A California county is being criticized for banning church choir members from meeting together to record songs for online worship services as officials carry out the state's stay-at-home order.
The Mendocino County order stipulates that only four individuals are permitted to record from one place and "no singing or use of wind instruments, harmonicas or other instruments that could spread COVID-19 through projected droplets shall be permitted unless the recording of the event is done at one’s residence."
The order, which went into effect on Good Friday, will continue to be enforced through May 10, Fox News reported.
In addition to churches, Mendocino County's order extends to other public venues such as concert halls, auditoriums, temples, and playhouses.
Albert Mohler, president of the Southern Baptist Theological Seminary in Louisville, Kentucky, posted a commentary on his website about such policies that restrict religious worship.
"To be clear, authorities can and should require that churches respect and maintain physical distancing between all the very limited participants in a streamed worship service," Mohler said. "It is an entirely different matter, however, to tell Christians that they cannot sing in praise and honor of God.
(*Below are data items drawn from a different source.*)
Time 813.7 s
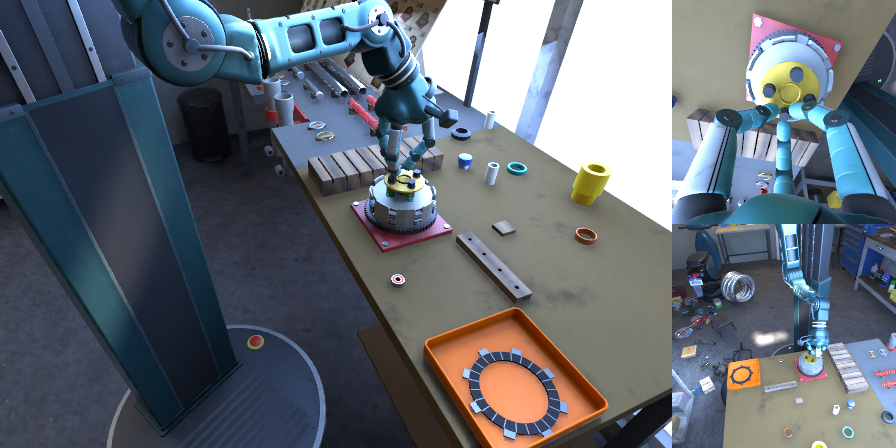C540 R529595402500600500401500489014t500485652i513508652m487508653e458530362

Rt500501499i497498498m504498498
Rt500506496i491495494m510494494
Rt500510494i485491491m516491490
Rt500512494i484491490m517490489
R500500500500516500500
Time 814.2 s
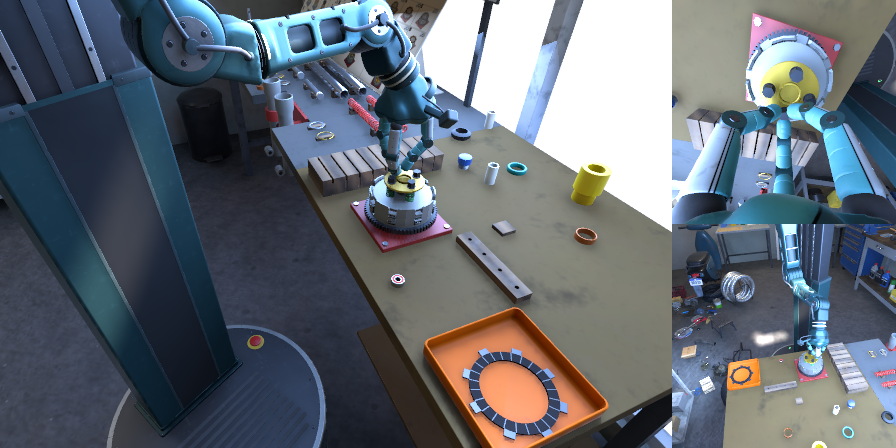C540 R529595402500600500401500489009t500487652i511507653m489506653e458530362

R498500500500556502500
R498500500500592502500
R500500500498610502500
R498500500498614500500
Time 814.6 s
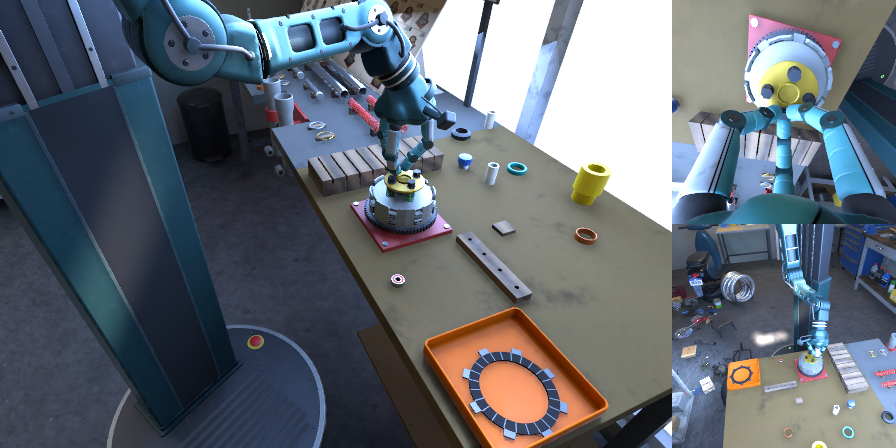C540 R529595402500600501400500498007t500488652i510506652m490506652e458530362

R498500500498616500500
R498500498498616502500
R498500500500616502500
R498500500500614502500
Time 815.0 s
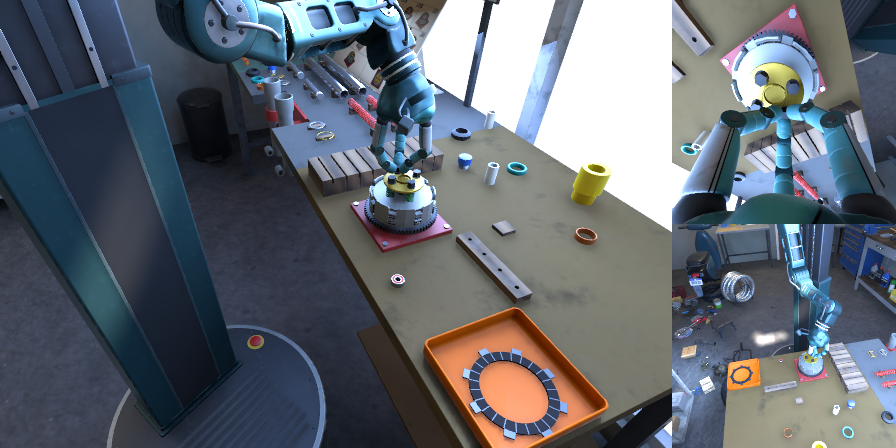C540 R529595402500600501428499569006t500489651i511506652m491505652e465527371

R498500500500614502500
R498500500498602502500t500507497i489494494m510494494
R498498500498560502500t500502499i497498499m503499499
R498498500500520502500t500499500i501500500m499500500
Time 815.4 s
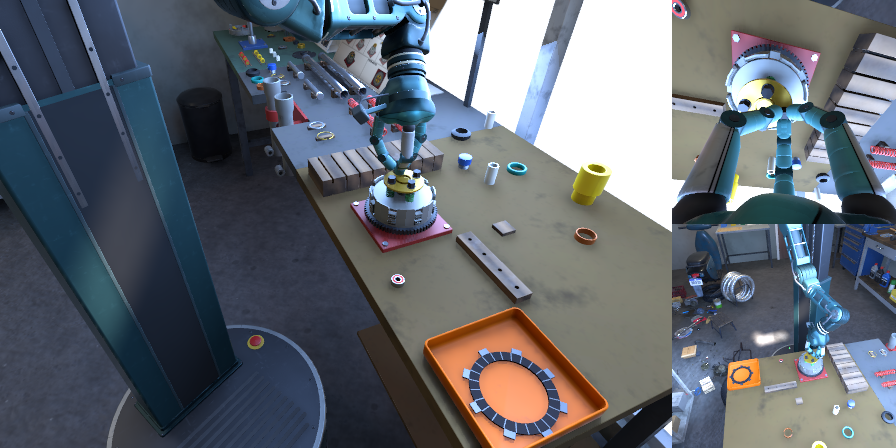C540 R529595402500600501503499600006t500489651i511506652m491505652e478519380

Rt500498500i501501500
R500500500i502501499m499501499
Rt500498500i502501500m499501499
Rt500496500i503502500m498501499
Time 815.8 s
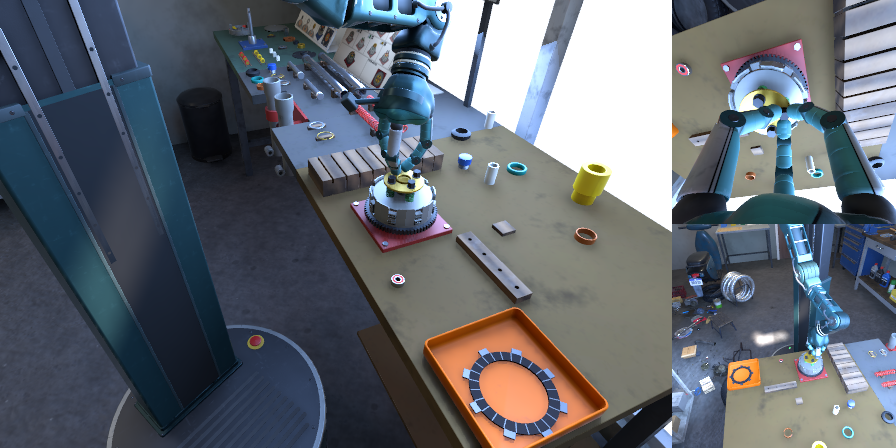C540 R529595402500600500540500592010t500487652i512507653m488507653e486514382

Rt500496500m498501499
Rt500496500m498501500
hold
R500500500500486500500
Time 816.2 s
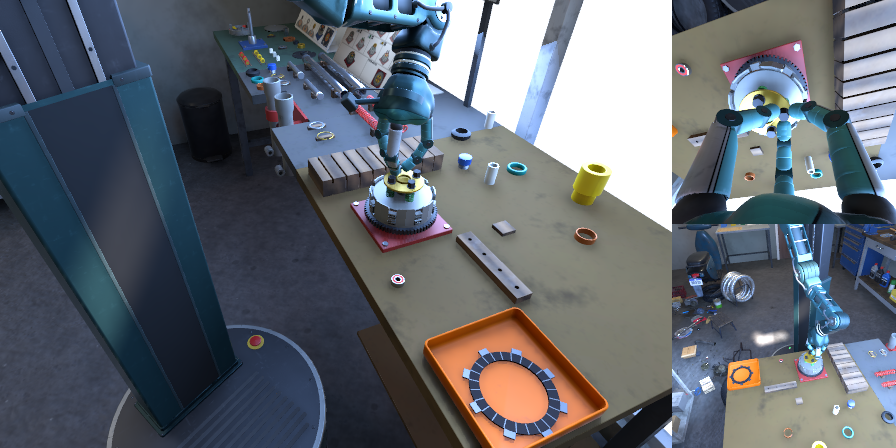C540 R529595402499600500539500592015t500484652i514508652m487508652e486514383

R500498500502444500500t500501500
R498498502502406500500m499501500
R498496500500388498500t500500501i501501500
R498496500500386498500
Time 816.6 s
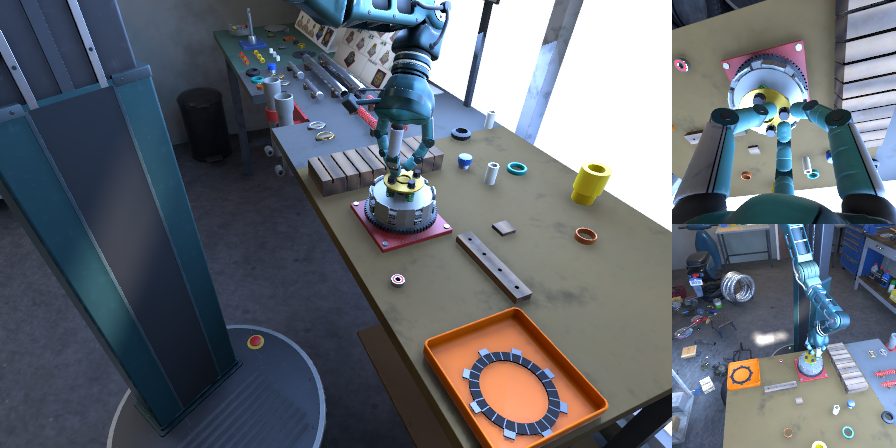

"Indeed, these orders came out just days before Resurrection Sunday — orders saying that Christians, on the day where they celebrate the resurrection of the Lord Jesus Christ, are prohibited from singing."
As a result of the coronavirus outbreak, state and local governments mandated social distancing guidelines and orders prohibiting large gatherings deemed "non-essential," which have often included church services, though some measures have proven to be more burdensome than others.
As The Christian Post reported earlier this week, Legacy Church in Albuquerque, New Mexico, filed a lawsuit against the state, arguing that the way in which Democrat Gov. Michelle Lynn Lujan Grisham's order was carried out was sinister in that it was issued on Good Friday and limited gatherings to no more than five people. The church said it needed around 30 people to conduct its online streaming efforts.
The ongoing pandemic has accentuated tensions between the government's responsibility to safeguard the public and the preservation of protected freedoms set forth in the U.S. Constitution, particularly regarding religious liberty.
U.S. Attorney General Bill Barr recently voiced support for Temple Baptist Church in Greenville, Mississippi, after police issued $500 tickets to people who refused to leave a drive-in church service in which they followed social distancing guidelines from the Center for Disease Control and Prevention.
Last week the city's Democrat Mayor Errick D. Simmons issued an executive order barring such services until the shelter-in-place order is lifted, though the ticket fees were waived. However, the mayor ended the ban after the Justice Department intervened.